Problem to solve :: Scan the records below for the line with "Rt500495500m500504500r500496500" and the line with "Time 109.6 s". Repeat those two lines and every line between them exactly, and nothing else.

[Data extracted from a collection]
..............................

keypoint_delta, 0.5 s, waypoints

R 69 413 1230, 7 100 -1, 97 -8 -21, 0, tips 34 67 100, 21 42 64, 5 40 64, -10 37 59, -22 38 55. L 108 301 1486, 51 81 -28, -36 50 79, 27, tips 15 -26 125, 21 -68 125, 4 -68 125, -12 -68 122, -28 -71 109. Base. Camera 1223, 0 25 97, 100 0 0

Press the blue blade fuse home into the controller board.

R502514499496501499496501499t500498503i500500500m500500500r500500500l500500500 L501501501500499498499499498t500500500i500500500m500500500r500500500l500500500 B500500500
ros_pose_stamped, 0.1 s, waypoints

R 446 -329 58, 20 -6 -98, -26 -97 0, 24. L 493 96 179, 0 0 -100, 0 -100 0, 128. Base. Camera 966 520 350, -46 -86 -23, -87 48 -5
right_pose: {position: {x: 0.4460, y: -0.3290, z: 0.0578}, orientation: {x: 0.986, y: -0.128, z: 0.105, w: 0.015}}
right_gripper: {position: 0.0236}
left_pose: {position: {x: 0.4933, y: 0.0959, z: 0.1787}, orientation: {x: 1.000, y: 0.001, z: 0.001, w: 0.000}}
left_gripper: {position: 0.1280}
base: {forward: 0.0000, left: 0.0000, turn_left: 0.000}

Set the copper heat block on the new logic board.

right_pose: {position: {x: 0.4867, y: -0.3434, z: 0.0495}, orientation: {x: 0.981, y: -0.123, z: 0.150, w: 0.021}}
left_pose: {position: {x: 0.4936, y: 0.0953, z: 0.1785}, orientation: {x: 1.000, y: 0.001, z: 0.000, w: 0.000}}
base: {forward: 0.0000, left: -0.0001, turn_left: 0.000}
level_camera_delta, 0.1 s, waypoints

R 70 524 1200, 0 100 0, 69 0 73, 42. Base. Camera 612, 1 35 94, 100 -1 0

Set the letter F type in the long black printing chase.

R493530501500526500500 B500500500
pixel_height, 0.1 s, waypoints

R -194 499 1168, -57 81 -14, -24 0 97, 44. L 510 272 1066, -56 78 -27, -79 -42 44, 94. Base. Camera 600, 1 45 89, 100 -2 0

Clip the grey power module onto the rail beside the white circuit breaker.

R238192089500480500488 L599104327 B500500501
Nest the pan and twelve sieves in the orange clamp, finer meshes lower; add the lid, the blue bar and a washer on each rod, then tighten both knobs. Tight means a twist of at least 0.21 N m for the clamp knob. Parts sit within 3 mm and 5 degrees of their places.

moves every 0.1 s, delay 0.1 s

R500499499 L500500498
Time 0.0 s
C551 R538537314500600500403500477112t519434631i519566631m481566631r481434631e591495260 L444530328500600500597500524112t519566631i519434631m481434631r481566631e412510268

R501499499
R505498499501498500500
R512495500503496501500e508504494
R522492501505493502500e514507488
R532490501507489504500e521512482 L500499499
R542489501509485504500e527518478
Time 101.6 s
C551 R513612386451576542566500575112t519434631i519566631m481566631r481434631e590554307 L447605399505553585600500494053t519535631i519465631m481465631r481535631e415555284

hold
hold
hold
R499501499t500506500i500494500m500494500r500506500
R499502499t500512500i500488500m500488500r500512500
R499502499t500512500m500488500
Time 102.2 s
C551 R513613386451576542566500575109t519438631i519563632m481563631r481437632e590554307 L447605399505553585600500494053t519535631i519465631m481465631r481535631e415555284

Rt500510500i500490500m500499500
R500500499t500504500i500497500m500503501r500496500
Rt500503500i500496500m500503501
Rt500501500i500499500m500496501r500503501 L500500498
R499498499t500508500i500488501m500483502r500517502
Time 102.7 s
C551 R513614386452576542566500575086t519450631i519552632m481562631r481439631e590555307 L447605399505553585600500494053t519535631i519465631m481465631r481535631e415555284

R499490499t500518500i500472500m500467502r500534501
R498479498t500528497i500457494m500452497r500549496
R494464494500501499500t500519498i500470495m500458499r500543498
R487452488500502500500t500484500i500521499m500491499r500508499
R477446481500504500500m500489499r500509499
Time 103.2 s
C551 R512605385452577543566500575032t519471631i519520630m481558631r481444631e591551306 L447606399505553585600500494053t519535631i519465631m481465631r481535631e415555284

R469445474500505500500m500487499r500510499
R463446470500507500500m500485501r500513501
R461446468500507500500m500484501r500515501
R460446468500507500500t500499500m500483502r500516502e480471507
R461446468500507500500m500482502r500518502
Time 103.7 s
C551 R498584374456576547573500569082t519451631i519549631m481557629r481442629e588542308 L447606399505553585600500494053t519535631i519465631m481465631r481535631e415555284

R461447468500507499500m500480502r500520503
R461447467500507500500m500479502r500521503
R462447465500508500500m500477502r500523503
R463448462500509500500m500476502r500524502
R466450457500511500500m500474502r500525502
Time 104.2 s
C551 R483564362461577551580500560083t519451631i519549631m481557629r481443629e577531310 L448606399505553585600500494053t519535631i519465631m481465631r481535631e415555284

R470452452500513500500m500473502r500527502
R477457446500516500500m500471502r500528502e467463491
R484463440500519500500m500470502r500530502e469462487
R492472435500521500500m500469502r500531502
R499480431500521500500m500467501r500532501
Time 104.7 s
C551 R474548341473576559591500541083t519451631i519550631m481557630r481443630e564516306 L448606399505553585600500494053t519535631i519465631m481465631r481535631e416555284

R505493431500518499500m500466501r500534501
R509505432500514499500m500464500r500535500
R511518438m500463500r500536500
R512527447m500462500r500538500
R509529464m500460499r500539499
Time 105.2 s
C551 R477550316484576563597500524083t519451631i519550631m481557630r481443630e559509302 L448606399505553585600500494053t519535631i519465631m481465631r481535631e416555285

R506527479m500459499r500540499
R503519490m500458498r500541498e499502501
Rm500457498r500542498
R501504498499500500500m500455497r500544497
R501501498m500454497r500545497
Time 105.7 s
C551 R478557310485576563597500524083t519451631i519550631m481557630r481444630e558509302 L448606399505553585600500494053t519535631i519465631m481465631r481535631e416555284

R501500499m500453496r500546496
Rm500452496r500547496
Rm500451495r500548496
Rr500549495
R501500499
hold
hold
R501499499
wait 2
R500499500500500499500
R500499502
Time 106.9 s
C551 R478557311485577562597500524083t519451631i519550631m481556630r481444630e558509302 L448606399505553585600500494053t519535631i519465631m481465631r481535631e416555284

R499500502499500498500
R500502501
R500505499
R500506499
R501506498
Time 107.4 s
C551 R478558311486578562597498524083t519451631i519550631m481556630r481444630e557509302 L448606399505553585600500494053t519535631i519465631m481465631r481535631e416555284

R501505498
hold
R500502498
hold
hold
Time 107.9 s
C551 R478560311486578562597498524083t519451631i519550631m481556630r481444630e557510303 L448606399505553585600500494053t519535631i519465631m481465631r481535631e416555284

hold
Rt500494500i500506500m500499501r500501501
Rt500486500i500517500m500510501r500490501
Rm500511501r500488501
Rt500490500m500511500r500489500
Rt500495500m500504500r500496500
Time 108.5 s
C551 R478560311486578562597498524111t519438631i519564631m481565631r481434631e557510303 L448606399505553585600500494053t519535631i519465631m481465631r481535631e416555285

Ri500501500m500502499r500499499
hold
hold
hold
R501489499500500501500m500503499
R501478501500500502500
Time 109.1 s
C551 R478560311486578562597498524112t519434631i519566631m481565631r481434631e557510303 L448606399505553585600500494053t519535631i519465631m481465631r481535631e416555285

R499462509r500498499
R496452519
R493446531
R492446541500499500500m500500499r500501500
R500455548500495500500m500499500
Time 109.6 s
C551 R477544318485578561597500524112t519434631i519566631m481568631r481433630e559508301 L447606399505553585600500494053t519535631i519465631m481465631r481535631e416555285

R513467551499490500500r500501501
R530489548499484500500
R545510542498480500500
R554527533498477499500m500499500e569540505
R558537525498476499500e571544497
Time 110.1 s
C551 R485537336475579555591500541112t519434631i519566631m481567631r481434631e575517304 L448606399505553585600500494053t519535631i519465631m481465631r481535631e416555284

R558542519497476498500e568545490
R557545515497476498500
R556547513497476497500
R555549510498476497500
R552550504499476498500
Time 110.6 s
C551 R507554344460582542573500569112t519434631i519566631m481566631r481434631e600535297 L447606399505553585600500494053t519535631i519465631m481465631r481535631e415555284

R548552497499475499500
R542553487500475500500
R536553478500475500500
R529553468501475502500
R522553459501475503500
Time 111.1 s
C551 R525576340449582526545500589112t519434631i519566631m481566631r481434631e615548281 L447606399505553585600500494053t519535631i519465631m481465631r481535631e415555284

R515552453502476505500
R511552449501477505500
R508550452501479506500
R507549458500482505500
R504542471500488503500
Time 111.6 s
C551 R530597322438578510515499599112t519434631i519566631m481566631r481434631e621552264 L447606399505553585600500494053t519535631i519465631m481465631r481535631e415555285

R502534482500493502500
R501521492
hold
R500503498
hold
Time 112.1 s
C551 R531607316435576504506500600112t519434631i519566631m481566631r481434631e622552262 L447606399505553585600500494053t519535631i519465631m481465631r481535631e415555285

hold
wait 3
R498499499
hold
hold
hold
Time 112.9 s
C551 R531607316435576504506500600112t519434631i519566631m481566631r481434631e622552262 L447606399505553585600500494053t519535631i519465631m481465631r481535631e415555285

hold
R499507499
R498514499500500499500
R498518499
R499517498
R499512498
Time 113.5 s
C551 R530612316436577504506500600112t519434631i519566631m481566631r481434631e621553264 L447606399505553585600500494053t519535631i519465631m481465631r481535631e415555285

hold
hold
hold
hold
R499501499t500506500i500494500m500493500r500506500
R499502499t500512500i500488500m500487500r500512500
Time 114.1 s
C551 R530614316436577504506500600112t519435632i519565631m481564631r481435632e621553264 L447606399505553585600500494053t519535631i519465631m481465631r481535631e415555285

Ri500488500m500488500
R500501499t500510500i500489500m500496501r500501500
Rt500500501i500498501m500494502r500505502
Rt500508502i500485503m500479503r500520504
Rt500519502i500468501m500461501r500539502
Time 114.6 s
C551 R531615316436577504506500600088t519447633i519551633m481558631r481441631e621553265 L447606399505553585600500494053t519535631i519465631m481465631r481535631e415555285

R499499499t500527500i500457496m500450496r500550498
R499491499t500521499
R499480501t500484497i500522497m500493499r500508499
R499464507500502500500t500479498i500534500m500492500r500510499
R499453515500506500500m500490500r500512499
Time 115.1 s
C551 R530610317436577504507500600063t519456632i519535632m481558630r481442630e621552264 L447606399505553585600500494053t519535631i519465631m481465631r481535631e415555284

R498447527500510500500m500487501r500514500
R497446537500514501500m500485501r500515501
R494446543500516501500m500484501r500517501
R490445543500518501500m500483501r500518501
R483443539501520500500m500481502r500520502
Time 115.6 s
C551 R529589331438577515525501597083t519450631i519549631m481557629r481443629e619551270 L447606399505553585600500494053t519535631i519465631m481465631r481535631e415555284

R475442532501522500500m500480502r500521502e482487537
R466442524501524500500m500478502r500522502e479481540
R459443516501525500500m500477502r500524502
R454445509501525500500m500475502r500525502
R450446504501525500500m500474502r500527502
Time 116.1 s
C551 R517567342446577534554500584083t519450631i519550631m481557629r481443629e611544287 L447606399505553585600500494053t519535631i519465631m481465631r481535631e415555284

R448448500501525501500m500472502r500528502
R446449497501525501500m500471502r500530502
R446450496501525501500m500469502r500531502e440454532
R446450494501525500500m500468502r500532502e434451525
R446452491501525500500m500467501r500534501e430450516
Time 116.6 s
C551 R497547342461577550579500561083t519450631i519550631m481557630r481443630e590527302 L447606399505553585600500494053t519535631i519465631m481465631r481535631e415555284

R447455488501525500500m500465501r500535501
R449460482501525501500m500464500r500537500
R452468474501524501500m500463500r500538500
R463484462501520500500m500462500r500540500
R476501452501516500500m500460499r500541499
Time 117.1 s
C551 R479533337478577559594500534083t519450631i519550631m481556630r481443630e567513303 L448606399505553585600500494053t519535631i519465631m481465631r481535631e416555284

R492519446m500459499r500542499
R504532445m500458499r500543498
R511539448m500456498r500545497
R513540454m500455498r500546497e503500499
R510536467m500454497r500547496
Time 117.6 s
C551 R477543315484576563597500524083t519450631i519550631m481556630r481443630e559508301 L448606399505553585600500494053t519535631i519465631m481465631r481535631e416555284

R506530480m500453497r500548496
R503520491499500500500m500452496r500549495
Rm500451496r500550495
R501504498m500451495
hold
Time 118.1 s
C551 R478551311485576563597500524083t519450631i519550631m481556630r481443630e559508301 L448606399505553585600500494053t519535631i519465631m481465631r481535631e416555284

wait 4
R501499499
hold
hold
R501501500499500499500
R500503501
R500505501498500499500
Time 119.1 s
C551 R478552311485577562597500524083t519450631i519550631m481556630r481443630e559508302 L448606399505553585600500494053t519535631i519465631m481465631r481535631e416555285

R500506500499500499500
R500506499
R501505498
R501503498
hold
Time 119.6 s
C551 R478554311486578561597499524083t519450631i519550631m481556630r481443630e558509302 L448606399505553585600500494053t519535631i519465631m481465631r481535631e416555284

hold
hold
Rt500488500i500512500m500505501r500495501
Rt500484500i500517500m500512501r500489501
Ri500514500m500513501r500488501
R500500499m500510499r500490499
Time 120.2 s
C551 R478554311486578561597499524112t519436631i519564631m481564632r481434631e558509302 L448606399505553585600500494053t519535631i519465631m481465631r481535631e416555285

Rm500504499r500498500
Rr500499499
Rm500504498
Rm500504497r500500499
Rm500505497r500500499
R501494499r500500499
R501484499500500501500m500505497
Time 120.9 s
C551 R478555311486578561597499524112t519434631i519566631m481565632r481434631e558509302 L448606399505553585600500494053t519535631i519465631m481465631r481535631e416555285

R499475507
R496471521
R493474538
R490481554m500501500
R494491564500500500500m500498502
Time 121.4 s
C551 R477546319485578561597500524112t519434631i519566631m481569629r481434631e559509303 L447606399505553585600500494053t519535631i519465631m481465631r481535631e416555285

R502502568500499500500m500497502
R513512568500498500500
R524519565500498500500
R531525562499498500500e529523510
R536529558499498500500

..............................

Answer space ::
Rt500495500m500504500r500496500
Time 108.5 s
C551 R478560311486578562597498524111t519438631i519564631m481565631r481434631e557510303 L448606399505553585600500494053t519535631i519465631m481465631r481535631e416555285

Ri500501500m500502499r500499499
hold
hold
hold
R501489499500500501500m500503499
R501478501500500502500
Time 109.1 s
C551 R478560311486578562597498524112t519434631i519566631m481565631r481434631e557510303 L448606399505553585600500494053t519535631i519465631m481465631r481535631e416555285

R499462509r500498499
R496452519
R493446531
R492446541500499500500m500500499r500501500
R500455548500495500500m500499500
Time 109.6 s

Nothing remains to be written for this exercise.